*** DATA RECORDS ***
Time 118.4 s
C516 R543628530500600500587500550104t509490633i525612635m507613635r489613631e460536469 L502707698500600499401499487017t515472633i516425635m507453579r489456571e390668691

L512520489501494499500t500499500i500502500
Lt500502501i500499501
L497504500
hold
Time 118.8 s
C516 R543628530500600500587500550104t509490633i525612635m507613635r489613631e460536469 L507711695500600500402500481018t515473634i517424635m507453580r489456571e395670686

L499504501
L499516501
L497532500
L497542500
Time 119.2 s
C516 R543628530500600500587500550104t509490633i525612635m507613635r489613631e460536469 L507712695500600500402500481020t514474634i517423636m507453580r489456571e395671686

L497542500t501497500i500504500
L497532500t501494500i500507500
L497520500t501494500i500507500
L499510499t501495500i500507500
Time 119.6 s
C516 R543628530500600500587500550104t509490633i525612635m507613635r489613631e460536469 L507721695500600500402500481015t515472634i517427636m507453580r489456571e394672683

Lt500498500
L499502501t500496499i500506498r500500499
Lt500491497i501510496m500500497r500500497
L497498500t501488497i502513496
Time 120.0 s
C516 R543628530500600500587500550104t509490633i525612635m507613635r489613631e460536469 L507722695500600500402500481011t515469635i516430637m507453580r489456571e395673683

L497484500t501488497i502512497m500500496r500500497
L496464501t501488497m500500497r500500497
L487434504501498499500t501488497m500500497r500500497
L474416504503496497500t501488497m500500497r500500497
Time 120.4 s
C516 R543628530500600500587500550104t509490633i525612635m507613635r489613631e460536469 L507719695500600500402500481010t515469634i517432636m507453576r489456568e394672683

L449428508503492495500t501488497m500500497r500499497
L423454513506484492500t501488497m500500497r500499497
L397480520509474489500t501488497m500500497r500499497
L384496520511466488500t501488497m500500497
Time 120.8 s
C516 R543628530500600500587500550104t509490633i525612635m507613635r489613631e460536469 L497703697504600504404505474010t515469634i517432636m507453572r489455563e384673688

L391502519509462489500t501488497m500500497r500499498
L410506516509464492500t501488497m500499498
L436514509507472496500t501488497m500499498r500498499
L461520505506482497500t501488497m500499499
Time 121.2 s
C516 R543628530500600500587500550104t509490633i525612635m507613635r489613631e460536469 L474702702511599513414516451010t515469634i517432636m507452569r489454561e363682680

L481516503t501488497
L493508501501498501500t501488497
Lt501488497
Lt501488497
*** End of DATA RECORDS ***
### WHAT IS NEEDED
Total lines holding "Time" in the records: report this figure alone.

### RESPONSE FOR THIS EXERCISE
8